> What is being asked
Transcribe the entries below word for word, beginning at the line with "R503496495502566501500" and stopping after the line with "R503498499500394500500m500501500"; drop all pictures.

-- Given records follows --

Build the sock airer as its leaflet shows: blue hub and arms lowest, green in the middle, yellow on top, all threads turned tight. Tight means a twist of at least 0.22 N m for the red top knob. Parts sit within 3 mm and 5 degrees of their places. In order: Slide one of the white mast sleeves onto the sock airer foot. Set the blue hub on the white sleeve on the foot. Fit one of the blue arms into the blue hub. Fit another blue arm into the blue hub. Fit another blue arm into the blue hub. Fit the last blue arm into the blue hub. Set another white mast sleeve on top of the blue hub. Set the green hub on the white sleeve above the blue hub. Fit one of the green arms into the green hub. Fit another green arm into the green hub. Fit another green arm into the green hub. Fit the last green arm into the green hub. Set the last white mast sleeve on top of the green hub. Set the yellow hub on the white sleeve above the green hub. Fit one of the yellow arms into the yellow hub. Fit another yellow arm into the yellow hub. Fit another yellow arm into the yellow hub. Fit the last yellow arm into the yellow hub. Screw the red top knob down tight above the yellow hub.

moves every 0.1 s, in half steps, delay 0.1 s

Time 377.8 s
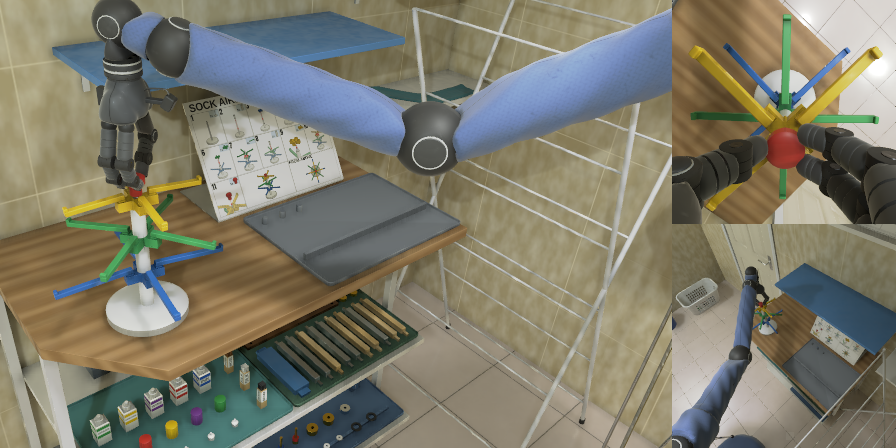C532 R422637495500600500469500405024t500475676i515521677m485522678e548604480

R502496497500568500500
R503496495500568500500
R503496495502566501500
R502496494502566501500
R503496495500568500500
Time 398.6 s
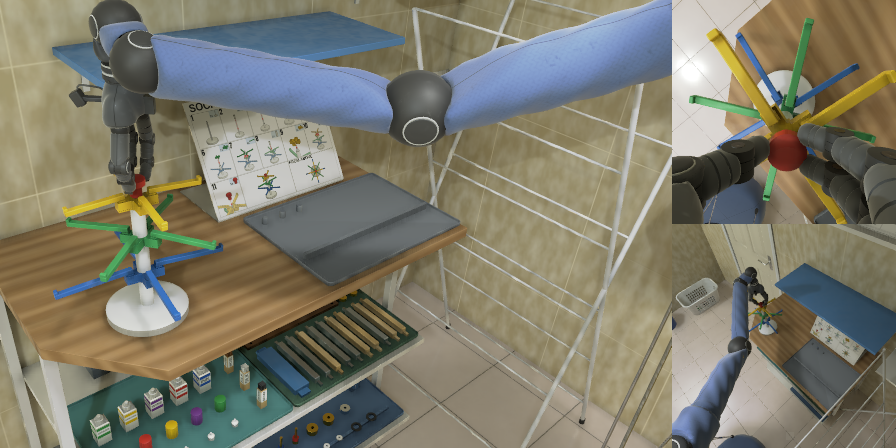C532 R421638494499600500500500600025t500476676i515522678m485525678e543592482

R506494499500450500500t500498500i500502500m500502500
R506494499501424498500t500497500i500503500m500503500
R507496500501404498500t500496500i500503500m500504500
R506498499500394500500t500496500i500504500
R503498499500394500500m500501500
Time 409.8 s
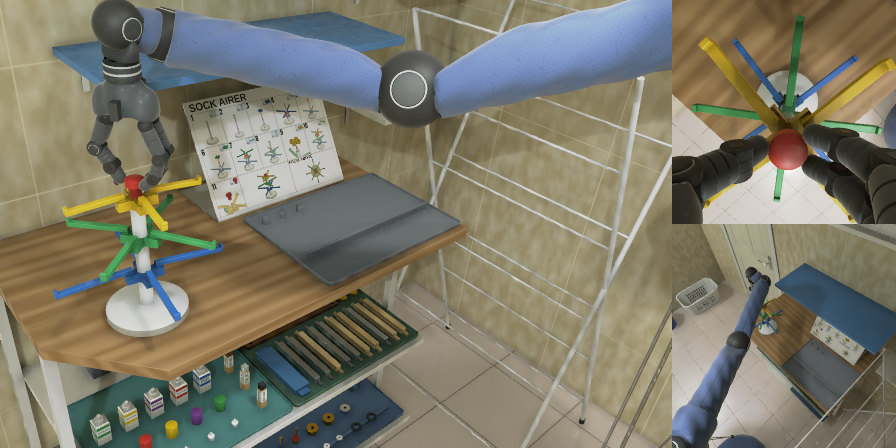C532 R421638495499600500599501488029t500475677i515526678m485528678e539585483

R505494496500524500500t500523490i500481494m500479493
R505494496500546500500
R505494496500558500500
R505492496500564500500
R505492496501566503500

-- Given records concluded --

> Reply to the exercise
R503496495502566501500
R502496494502566501500
R503496495500568500500
Time 398.6 s
C532 R421638494499600500500500600025t500476676i515522678m485525678e543592482

R506494499500450500500t500498500i500502500m500502500
R506494499501424498500t500497500i500503500m500503500
R507496500501404498500t500496500i500503500m500504500
R506498499500394500500t500496500i500504500
R503498499500394500500m500501500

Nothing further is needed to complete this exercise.